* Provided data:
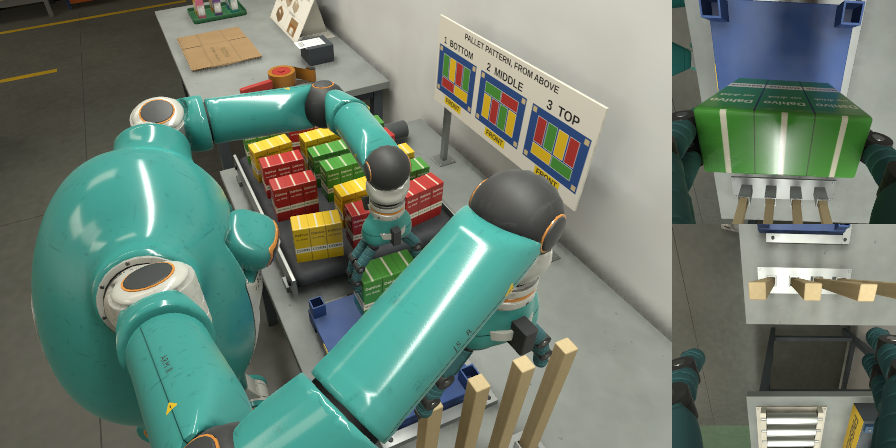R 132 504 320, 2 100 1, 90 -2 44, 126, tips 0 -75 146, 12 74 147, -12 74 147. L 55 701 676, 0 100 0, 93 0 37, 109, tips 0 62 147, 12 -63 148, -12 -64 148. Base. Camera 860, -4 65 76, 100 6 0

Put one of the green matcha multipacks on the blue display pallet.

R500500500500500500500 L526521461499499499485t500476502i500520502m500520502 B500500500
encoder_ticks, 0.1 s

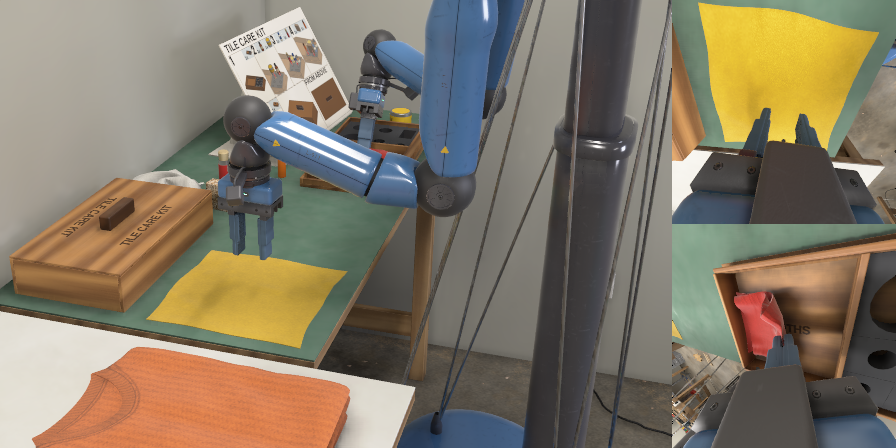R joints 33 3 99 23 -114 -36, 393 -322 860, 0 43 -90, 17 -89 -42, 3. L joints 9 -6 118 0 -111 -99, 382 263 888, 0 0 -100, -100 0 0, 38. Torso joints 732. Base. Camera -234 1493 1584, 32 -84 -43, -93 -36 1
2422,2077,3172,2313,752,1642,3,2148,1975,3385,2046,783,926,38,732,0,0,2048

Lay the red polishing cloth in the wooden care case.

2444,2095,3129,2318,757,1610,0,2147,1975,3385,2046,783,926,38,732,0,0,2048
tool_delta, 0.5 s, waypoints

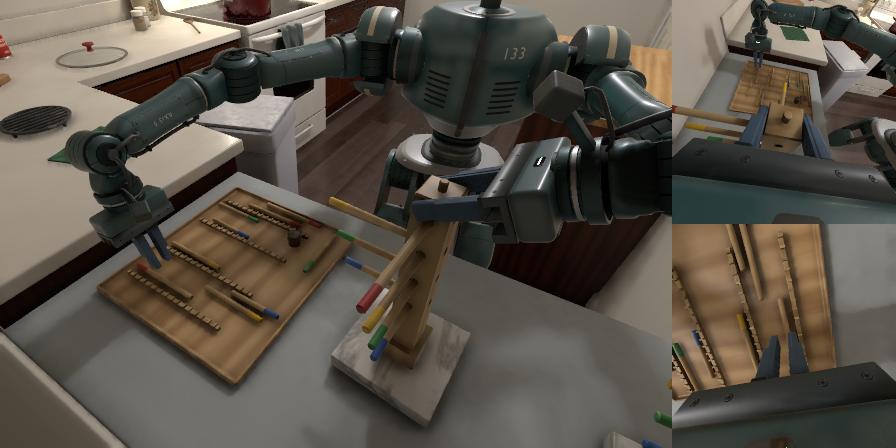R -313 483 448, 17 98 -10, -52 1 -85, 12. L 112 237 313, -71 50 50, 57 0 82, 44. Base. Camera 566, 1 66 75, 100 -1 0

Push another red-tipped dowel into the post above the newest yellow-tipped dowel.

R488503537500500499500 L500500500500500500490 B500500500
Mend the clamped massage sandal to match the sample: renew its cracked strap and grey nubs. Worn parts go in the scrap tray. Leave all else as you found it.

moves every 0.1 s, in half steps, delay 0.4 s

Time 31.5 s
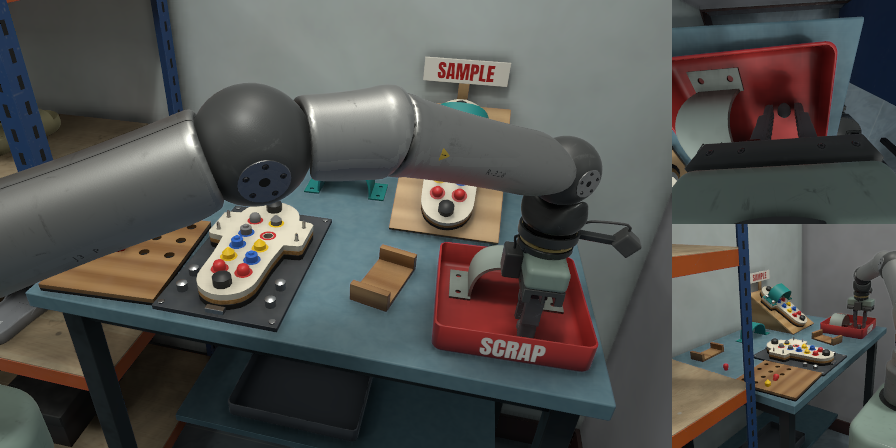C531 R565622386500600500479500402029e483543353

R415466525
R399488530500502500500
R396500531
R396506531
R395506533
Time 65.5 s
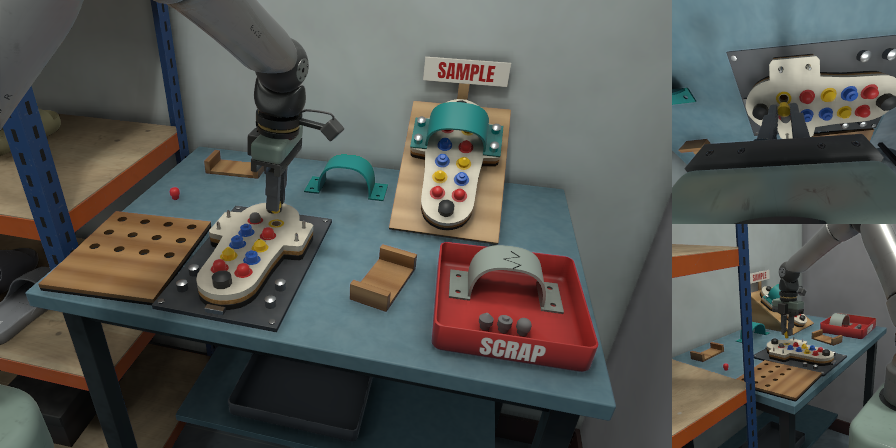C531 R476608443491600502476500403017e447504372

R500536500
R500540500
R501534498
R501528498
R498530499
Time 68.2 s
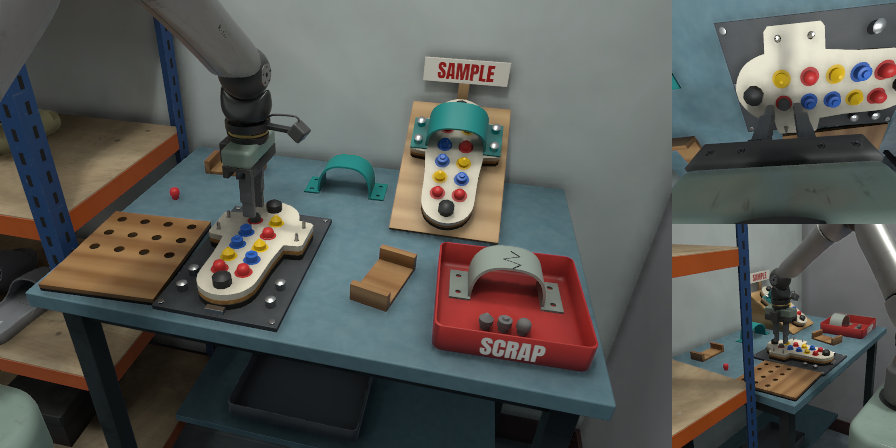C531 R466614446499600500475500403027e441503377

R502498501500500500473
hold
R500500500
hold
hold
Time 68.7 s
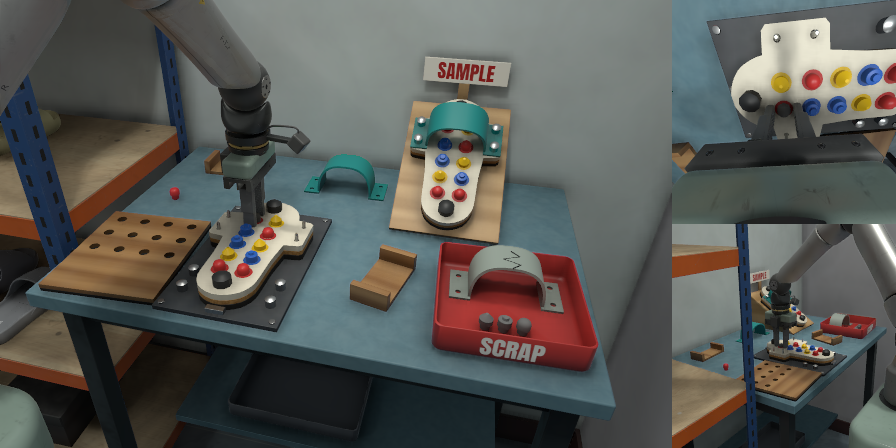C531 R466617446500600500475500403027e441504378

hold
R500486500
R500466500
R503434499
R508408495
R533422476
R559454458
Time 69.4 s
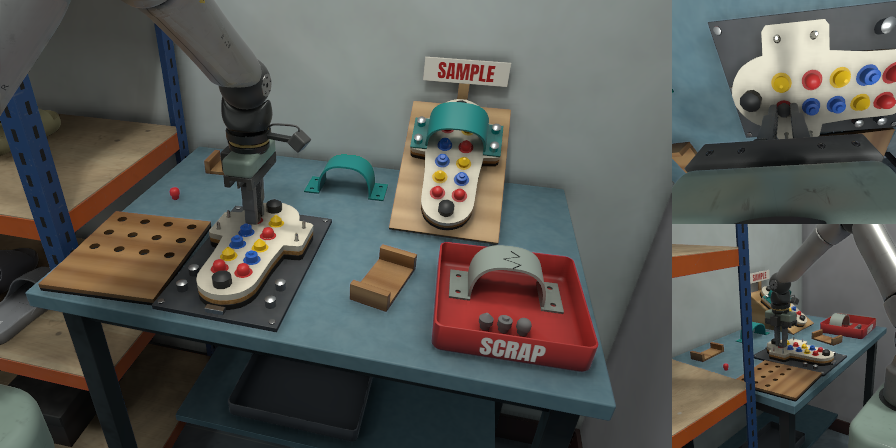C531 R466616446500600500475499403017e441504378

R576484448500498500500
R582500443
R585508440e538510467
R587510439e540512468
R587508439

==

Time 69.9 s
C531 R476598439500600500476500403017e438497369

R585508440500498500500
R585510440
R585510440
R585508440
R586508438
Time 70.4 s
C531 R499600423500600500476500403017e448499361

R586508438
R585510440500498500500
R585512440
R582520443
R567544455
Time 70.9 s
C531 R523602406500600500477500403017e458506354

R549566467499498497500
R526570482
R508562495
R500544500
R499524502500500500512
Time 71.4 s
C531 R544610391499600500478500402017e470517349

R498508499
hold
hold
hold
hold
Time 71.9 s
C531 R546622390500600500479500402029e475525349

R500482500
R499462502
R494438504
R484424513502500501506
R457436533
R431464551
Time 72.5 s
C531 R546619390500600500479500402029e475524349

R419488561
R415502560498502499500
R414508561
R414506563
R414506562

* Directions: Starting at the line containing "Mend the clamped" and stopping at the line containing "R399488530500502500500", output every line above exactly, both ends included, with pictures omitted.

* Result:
Mend the clamped massage sandal to match the sample: renew its cracked strap and grey nubs. Worn parts go in the scrap tray. Leave all else as you found it.

moves every 0.1 s, in half steps, delay 0.4 s

Time 31.5 s
C531 R565622386500600500479500402029e483543353

R415466525
R399488530500502500500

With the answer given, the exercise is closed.